Aunque el gestor directo de las infecciones parasitarias es la clase política, estos no son más que el reflejo de una sociedad que ha llegado a pensar que: ‘estos son nuestros derechos’. Pues no es así, ya que los únicos derechos auténticos son la vida, el pensamiento y palabra, el derecho de libre tránsito y de apropiarnos de las cosas del mundo para transformarlas a fin de poder vivir, sin violentar a otros. Todo lo demás son listas a Santa Claus. Y todas estas dádivas tienen un agobiante precio que tarde o temprano se paga, al punto que ya los europeos y los estadounidenses han comenzado a pagar.
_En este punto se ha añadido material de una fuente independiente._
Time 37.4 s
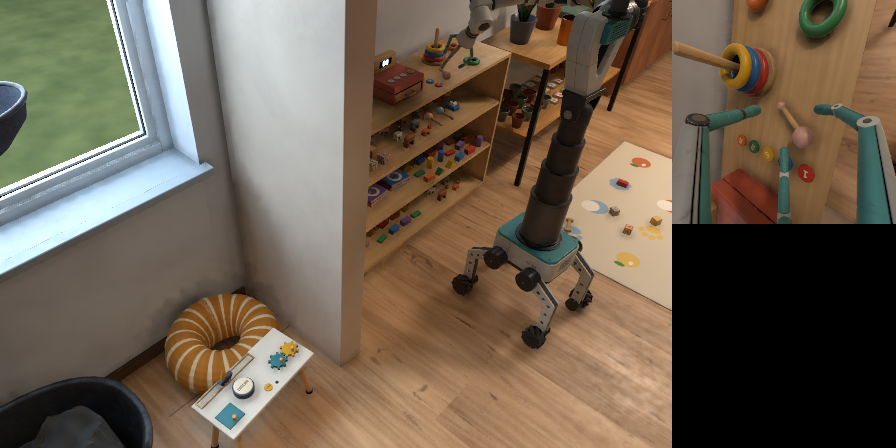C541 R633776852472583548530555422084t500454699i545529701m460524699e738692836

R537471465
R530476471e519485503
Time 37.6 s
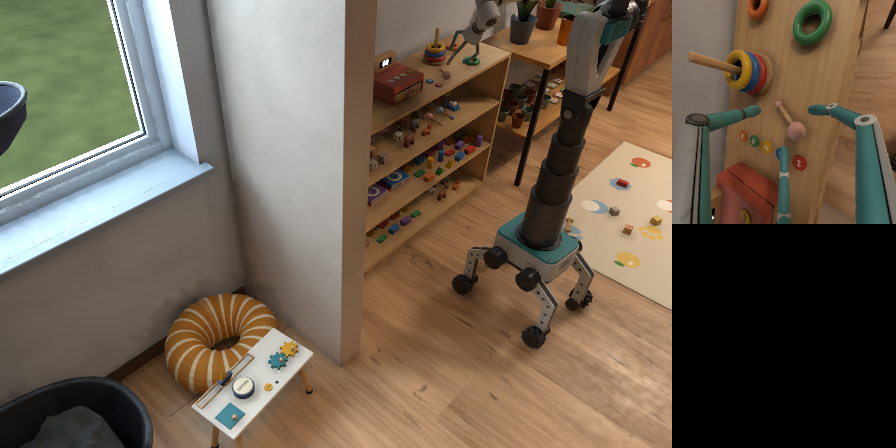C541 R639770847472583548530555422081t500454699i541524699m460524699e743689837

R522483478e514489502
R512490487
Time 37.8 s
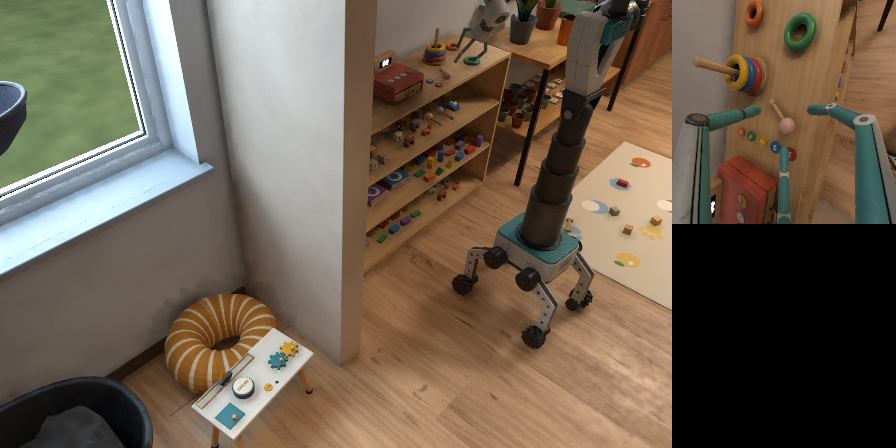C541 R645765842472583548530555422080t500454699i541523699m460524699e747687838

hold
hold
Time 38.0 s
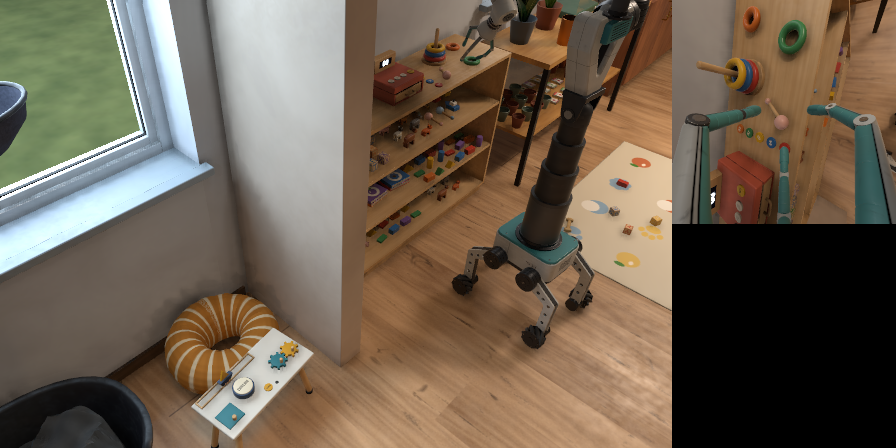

Ni uno sólo de estos llamados ‘derechos’ son posibles sin el uso de la violencia; la violencia que el Estado impone a través de las armas, multas y mazmorras de infeccioso hacinamiento. Pero la verdadera prosperidad jamás la encontraremos por estos caminos de infortunio, ya que la prosperidad del individuo, de la familia y de la comunidad está basada en la autosuficiencia del ser humano, a título individual y luego en función de sanos vínculos de cooperación voluntaria y no aquella impuesta en demagogia y cobrada en corrupción.